Kurulu düzenin en büyük döner çarkı en geniş dişlileri onun varlığıyla döner durur. O mübarek kadın, Allah'ı her zaman ta'zim eden ve ona ibadet eden meleklerin hamurundan yaratılmıştır sanki. Allah'ın rahman ve rahim sıfatının ete kemiğe bürünmüş ve görünür kılınmış halidir sanki.
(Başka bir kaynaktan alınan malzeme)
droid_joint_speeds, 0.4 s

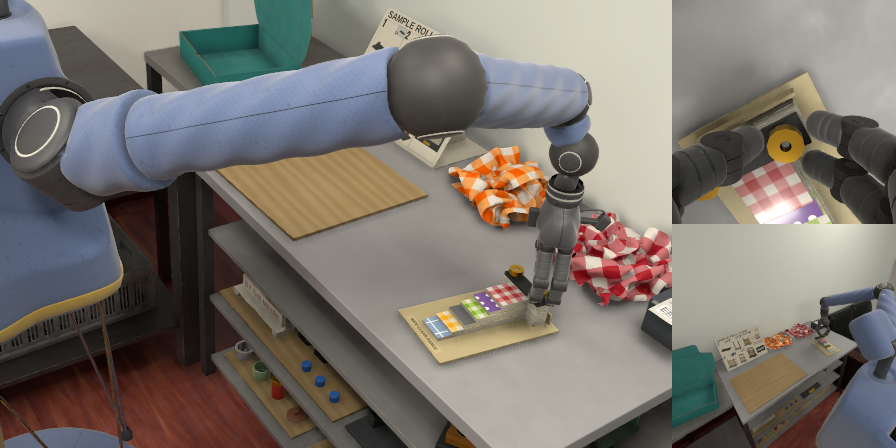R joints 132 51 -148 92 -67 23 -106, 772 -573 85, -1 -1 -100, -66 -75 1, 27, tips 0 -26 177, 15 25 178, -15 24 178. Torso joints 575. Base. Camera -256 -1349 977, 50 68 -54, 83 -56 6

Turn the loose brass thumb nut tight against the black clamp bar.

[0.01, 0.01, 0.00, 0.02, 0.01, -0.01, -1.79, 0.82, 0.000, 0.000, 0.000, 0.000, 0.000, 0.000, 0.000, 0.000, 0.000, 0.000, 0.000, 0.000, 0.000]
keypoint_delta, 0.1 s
Ne çok hikaye, ne çok şiir, ne çok masal dinlemişizdir anneler hakkında.

Fakat bir evladın yüreğine anne sevgisi yerleştiren; bir annenin evlat gönlüne evlat sevgisi inşa eden yüce Rabbimiz sevginin ve merhametin en büyük kaynağıdır, unutmamak gerekir.

Kutlu vakitlerinin birinde, pazarda evladını kaybettikten sonra bulan annenin evladını bağrına bastığını görünce sahabeye sorar: "Bu anne, çocuğunu ateşe atabilir mi?Sahabe-i kiram: "Hayır Ya Resulallah bu mümkün müdür?" Alemlere rahmet (sav): "İşte bilin ki Allah da kullarına karşı muhabbeti ve sevgisi bu annenin evladına olan muhabbetinden daha çoktur." Yüce Rabbimiz, "anneyi" kendi ahlakında yaratmış. Herhangi bir karşılık beklemeden, her daim veren, her daim paylaşan bir ruh inşa etmiş.

Yaradılış sırrına vakıf olamayan bir takım "kadınlar" görüyoruz çağımızda çocuklarını köpek yavrusu gibi doğuran, nefsine düşkün, benliğini öne çıkaran.

Nefsini ayaklar altına alabilmeyi. "Ben" demekten çok yavrum demeyi bilen anneler gün geçtikçe sayısal kan kaybediyorlar. Rabbimizin fıtratlara yerleştirmiş olduğu o mükemmel annelik duygusunu, sinir damarlarının tutup vücudundan koparırcasına sıyırıp atmak isteyen anneler var.

İnsanlığın en büyük kavramlarını bünyesinde süs diye taşıyabilen bu güzel insanlar, hangi fikirlerin, hangi feminist ideolojilerin dürtüsüyle bu hale gelmiş olabilirler, bilemiyoruz.

Çağdaş ve modern dünya sisteminin kabul ettiği "anneler günü" konusunda itirazlarımız olacaksa bile güzel hatırlatmaları, öze/fıtratına dönüş hatırlatmalarını söz ya da görsel olarak sıkça hatırlatıldığı bugünü (yani anneler gününü) saygı ve hürmetle kutlamalıyız vesselam.